Thursday, September 30, 2010

qotd: Provider rate cuts and new benefit restrictions in Medicaid

Kaiser Family Foundation
September 2010
Hoping for Economic Recovery, Preparing for Health Reform: A Look at Medicaid Spending, Coverage and Policy Trends
by Vernon K. Smith, Ph.D., Kathleen Gifford and Eileen Ellis

In FY 2010, 48 states implemented at least one new policy to control cost and 46 states plan to do so in FY 2011 with some states reporting program reductions in multiple areas. While many states mentioned that ARRA (American Recovery and Reinvestment Act of 2009) helped to avoid or mitigate provider rate cuts, states still took action in this area. In FY 2010, 39 states implemented a provider rate cut or freeze compared to 33 states in FY 2009. In FY 2011, 37 states have planned provider rate restrictions. More than any other area, provider rates are linked to economic conditions. Under budget pressure, states turn to rate cuts to have an immediate budget impact and when conditions improve states are able to restore or enhance rates. States must balance the need to control costs with ensuring that provider rates are sufficient to maintain participation and access to services for enrollees.

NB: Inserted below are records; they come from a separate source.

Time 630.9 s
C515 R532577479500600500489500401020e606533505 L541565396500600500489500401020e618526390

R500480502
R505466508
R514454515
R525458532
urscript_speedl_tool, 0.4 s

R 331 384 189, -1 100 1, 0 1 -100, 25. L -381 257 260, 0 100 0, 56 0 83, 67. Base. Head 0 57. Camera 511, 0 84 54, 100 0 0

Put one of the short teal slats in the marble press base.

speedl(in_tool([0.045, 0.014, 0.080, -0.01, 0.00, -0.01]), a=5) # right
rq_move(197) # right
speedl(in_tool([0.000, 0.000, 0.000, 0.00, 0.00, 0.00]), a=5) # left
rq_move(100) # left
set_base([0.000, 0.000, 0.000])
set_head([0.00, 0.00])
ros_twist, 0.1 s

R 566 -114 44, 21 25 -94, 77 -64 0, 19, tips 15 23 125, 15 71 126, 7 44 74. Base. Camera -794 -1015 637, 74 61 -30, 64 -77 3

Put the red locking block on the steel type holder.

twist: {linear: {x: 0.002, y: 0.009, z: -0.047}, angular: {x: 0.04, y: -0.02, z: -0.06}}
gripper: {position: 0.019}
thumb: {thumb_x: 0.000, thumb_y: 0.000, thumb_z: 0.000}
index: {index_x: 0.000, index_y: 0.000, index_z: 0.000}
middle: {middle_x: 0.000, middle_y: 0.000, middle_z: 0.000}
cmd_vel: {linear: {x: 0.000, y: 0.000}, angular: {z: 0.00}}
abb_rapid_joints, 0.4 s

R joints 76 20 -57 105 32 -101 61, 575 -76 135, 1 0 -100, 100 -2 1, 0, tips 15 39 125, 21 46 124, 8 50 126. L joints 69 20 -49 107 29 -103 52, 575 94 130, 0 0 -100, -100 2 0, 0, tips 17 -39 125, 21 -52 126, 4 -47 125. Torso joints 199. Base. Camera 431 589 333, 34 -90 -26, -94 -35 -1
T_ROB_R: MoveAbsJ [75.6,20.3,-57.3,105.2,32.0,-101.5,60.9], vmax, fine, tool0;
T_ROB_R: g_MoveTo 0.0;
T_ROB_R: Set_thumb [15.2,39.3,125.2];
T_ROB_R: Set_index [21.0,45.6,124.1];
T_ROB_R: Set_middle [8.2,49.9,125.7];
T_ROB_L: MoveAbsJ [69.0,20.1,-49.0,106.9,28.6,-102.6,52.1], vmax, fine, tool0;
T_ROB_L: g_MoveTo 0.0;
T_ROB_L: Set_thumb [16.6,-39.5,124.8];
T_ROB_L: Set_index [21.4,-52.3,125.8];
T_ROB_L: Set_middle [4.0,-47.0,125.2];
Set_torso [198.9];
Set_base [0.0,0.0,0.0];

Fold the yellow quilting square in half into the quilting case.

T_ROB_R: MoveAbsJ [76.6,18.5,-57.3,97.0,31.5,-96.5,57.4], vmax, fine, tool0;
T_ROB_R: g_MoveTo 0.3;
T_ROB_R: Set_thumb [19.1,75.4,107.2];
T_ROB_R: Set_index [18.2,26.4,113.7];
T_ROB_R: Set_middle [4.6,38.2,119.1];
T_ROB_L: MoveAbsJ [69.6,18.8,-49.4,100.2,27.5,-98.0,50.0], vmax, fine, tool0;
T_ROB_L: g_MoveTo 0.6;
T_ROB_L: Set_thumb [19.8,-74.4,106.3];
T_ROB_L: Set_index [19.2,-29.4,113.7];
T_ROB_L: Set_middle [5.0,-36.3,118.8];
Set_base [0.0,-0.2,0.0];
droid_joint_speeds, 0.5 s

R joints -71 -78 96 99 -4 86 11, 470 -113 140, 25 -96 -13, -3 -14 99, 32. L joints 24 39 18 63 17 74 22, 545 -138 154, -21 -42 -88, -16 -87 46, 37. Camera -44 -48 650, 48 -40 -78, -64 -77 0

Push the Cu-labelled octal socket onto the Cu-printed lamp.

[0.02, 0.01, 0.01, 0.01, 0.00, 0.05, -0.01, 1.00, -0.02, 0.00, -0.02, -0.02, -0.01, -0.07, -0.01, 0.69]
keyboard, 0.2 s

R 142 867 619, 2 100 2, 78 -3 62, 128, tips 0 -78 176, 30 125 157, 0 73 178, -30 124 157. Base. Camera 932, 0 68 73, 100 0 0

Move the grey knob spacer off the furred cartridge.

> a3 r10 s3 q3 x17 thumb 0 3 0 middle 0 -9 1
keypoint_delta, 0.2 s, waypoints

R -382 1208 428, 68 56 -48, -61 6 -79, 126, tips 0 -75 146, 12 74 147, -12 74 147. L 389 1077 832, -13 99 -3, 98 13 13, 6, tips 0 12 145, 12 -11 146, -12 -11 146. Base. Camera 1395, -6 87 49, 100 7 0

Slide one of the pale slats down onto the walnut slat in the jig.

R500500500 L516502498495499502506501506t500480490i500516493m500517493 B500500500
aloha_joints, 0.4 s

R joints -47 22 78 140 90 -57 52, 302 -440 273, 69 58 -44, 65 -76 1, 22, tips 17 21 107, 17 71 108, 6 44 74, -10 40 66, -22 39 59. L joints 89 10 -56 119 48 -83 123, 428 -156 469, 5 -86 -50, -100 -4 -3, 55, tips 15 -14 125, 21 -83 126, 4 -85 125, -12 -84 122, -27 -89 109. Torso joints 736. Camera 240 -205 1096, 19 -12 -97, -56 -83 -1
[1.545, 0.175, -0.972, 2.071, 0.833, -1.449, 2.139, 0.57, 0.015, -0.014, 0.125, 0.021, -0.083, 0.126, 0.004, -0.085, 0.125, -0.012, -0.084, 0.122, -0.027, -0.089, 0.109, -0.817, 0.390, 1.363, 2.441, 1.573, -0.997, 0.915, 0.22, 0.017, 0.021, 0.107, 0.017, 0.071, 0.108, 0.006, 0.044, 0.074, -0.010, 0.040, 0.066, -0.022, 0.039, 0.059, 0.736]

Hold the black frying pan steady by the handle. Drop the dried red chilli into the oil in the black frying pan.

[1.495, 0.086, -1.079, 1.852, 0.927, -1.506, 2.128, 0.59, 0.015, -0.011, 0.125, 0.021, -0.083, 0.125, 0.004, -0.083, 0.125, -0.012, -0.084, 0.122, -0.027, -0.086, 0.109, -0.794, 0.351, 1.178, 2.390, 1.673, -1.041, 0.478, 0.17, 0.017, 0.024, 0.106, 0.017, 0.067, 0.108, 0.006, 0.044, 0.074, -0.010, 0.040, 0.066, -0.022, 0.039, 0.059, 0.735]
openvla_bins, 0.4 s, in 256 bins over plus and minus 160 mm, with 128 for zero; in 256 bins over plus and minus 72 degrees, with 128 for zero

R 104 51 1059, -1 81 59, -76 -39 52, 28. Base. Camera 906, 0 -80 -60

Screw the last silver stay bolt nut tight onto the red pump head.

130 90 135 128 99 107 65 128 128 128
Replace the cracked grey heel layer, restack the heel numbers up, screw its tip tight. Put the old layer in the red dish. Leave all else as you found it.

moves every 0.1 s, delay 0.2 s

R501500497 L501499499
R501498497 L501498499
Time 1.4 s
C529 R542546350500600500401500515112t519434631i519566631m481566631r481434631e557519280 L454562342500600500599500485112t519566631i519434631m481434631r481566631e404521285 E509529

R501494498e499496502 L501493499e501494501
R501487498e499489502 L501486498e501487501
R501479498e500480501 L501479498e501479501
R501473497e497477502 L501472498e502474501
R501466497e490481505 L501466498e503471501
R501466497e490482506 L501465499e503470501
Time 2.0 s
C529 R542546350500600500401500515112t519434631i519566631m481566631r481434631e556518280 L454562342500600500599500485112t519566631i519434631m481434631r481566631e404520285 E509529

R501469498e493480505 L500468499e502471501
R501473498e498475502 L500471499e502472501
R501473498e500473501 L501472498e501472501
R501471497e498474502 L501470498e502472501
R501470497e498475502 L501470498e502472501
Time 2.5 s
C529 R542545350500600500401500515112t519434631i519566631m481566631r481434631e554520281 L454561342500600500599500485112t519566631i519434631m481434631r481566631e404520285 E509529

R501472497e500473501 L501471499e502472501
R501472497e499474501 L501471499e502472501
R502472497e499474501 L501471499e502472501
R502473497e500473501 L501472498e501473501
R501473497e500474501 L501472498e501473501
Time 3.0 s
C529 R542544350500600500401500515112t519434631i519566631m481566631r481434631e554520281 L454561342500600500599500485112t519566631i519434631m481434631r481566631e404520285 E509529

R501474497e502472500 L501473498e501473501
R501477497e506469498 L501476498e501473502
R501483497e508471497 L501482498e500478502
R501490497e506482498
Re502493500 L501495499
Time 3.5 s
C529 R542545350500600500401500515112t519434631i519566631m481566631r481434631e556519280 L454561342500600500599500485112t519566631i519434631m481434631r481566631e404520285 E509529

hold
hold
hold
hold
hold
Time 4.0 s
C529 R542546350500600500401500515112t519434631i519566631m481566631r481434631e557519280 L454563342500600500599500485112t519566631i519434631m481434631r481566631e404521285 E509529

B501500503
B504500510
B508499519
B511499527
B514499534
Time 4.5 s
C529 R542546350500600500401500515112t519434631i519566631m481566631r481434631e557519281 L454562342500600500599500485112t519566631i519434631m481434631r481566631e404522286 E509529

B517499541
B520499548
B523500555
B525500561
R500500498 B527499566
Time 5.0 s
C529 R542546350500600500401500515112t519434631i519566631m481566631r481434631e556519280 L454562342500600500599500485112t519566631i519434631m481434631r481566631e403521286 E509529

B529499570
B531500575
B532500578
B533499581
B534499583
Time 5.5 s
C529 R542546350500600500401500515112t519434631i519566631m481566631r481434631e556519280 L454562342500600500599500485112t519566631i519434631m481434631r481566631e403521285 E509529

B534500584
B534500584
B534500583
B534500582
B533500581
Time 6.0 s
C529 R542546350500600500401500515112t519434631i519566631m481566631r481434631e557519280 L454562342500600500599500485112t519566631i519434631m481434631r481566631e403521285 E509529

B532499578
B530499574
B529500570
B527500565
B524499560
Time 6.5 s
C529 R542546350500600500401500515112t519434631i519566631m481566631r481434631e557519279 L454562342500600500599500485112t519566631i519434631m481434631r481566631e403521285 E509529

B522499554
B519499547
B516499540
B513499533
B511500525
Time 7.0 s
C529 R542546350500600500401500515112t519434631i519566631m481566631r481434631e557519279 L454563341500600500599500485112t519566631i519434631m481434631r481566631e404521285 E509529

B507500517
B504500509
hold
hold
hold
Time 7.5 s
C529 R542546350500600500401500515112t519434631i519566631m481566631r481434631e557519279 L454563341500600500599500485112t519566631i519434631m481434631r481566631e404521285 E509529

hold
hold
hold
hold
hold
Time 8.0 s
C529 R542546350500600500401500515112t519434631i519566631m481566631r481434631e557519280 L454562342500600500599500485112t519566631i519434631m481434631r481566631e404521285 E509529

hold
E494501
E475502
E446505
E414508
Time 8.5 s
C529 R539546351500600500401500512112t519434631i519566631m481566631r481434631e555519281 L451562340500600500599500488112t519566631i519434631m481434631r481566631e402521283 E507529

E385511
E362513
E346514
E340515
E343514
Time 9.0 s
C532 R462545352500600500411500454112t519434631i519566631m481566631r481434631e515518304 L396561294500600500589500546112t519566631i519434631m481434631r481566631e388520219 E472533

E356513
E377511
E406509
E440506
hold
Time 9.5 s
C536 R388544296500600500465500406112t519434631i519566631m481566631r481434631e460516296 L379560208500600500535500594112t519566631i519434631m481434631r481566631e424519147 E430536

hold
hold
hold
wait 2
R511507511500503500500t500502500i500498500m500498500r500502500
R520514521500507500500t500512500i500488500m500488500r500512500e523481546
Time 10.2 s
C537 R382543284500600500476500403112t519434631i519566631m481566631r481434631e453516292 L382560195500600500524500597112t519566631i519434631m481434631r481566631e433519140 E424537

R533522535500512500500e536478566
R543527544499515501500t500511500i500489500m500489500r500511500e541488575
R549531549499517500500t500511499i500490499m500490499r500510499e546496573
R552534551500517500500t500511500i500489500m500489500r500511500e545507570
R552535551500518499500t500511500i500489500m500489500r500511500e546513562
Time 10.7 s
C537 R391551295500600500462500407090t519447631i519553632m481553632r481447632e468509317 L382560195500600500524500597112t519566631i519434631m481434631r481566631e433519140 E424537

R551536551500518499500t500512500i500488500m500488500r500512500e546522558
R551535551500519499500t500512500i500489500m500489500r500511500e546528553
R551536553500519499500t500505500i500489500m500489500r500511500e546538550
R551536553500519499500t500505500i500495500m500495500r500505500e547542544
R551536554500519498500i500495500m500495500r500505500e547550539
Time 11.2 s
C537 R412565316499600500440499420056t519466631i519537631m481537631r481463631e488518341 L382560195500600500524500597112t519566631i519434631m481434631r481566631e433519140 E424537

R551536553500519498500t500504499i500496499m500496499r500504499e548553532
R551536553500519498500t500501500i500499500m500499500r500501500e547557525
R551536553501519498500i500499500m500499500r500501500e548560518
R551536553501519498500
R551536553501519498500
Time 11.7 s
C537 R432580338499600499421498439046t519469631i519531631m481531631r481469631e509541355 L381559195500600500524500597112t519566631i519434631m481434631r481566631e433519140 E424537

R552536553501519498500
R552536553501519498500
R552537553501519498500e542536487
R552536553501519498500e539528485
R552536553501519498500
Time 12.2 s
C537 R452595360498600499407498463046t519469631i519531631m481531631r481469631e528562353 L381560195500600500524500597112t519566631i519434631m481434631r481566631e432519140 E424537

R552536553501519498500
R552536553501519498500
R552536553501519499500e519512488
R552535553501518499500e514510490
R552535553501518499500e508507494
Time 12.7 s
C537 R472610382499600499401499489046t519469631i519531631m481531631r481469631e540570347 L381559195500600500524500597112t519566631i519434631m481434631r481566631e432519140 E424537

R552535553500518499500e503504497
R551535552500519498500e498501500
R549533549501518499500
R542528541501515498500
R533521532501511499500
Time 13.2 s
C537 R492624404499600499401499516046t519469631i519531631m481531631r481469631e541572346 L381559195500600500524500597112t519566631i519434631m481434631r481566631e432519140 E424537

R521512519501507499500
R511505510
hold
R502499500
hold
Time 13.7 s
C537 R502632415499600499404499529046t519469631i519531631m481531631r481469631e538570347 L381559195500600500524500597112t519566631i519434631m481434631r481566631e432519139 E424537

In FY 2010, 20 states implemented benefit restrictions, the largest number in one year since the surveys began in 2001 and double the number from FY 2009. In addition to this record level of benefit restrictions in FY 2010, 14 states have planned benefit restrictions in FY 2011. These benefit restrictions include the elimination of covered benefits as well as the application of utilization controls or limits for existing benefits.

Under health reform, Medicaid will be expanded to cover nearly all individuals with incomes below 133 percent of poverty resulting in a large adult expansion in most states, particularly adults without dependent children who had historically been barred from coverage under the program. This expansion provides the foundation for new coverage under health reform. Not surprisingly, Medicaid officials are playing a lead role in preparing for health reform implementation, in many cases alongside insurance commissioners. Some of the key challenges that states will face in implementing reform include implementing the Medicaid expansion, transitioning to a new income eligibility methodology for Medicaid, setting up Health Insurance Exchanges and re-designing eligibility systems to coordinate with the Exchanges. These challenges are magnified by recent administrative cuts and state workforce reductions limiting states' capacity to focus on new responsibilities. Many states said that they need
timely regulations and guidance as well as financial support to help them move forward and meet tight implementation timelines.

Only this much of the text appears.